>Any poet worth his salt can write good prose. Not any prose writer can write good poetry.
Heh, he was full of shit r-right guys?
Weird but probably true. James Joyce's poetry is terrible for example, even though he wrote better prose than any poet ever did
>>9951125
100% percent bullshit. When the fuck do you ever hear anyone talk about Coleridge or Shelley's prose? Never because they're were better poets.
>>9951178
Because good poets are remember for their poetry; prose is ephemeral.
>>9951125
Filth, Cop and Soundtracks for the Blind are awesome albums
i believe a few poets couldn't write prose for shit
>>9951178
People talk about their prose works all the time. They're considered very influential literary critics/theorists in addition to great poets
>>9951178
Both Coleridge and Shelley have prose in the Oxford Anthology edited by Harold Bloom and Lionel Trilling.

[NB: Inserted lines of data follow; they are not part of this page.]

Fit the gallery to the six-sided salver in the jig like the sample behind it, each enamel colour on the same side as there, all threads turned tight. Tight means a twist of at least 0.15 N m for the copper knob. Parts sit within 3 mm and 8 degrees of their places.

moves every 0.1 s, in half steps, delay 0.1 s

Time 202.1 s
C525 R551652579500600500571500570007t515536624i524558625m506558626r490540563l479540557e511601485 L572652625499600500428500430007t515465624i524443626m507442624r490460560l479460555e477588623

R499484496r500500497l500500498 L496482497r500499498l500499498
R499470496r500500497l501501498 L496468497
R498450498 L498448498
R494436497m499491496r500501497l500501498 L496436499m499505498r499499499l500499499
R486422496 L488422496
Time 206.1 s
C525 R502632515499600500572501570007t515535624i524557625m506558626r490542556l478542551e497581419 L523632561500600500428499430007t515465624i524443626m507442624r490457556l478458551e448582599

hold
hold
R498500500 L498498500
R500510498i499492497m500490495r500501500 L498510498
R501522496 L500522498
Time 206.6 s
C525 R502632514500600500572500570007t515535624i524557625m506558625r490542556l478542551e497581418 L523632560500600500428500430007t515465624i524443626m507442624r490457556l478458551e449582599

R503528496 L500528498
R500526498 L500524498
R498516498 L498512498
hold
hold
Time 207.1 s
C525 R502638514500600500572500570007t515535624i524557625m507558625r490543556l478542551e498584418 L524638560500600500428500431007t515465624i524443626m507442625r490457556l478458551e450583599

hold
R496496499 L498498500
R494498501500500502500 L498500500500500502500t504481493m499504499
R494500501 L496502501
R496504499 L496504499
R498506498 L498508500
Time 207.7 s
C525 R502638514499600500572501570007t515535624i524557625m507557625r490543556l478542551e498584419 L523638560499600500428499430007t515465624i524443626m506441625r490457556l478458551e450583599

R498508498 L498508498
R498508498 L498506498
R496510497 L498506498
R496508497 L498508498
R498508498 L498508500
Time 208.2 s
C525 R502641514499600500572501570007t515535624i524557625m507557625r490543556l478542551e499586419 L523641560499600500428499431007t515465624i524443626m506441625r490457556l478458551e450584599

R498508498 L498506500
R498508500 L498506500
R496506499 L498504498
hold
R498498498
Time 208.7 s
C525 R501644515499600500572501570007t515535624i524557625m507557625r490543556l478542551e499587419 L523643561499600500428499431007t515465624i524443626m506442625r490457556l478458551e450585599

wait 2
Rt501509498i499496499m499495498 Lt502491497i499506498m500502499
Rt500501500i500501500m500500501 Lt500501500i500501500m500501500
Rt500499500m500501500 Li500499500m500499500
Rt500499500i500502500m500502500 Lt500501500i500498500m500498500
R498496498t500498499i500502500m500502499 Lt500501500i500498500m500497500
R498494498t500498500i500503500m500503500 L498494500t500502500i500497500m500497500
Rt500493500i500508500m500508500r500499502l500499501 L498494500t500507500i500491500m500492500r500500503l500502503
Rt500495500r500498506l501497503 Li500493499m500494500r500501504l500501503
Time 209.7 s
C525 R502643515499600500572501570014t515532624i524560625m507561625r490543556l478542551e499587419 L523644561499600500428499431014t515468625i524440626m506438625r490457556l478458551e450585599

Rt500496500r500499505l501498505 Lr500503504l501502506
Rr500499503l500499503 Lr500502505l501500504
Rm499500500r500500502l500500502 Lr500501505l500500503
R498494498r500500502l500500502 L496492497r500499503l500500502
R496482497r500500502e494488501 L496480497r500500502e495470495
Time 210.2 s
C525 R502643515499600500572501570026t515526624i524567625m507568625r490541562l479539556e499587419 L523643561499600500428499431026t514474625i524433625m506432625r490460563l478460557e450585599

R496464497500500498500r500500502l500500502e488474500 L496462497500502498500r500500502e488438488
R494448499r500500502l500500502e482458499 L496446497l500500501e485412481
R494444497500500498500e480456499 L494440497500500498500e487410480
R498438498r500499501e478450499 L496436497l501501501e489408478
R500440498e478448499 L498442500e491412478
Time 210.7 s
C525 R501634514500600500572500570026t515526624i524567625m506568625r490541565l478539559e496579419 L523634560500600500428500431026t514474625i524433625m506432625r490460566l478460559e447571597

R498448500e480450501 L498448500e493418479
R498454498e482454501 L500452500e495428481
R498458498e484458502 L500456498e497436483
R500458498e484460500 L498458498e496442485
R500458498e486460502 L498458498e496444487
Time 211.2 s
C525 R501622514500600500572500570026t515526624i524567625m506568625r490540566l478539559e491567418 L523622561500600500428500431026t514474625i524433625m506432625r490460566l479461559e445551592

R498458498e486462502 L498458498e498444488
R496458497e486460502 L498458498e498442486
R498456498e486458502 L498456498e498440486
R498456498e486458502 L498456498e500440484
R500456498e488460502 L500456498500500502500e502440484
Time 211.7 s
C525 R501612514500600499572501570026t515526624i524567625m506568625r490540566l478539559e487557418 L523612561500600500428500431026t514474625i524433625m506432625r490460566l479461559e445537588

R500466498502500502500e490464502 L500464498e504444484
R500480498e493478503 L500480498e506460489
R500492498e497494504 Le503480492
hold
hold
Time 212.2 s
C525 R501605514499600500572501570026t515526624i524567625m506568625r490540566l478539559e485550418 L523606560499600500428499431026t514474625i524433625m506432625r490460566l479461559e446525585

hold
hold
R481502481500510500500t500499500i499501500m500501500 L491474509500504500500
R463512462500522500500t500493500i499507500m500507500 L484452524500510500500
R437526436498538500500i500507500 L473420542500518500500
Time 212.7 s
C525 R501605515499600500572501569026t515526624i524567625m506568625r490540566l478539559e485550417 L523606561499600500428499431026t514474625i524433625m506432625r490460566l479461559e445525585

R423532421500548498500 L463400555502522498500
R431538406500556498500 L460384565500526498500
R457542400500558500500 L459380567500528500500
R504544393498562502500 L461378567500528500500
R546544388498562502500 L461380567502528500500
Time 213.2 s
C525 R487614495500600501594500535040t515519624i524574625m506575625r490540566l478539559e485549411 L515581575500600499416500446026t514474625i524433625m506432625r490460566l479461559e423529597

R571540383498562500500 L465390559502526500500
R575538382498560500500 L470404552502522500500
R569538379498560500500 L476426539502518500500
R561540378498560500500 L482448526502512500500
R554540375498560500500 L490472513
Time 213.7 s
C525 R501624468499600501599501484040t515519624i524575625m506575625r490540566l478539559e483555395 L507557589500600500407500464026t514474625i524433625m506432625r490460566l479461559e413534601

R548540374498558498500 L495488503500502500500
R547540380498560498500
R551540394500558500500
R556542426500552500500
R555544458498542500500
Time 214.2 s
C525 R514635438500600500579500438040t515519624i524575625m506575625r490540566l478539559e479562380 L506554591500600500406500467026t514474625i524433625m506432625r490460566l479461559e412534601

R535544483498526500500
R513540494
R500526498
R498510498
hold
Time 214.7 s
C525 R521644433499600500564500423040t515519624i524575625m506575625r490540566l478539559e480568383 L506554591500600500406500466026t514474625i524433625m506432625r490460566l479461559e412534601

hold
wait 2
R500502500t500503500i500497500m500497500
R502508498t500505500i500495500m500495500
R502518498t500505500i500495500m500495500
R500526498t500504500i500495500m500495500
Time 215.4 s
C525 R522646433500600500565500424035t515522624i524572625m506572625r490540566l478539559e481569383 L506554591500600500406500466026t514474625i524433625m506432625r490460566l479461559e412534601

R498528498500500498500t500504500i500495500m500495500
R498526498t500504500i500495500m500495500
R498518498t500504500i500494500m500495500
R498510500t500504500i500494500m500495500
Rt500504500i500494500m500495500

Canonical smackdown achieved.
>>9951125
Bullshit.
>>9951125
>worth his salt
Hurr murr, no true Scotsman.
>>9951125
Different skill-set, so I'd question the "poets can write prose" side just as much. But good poetry is much harder than decent prose.
>>9952570
What was the point of this?
>>9951125
why the fuck does he look like hes covered in dirt
Poetry is the higher art form so it makes sense in that 'one is easier than the other', but I don't think there's any deep technical or literary reason for it if thats what you're getting at...
>>9954705
Because Clark Ashton Smith sticking in that "worth his salt" gives him a "no true Scotsman" answer to any example that doesn't fit his maxim. "Rossetti's prose was shit" "Well, Rossetti wasn't a poet worth his salt" and so on. It makes his statement useless.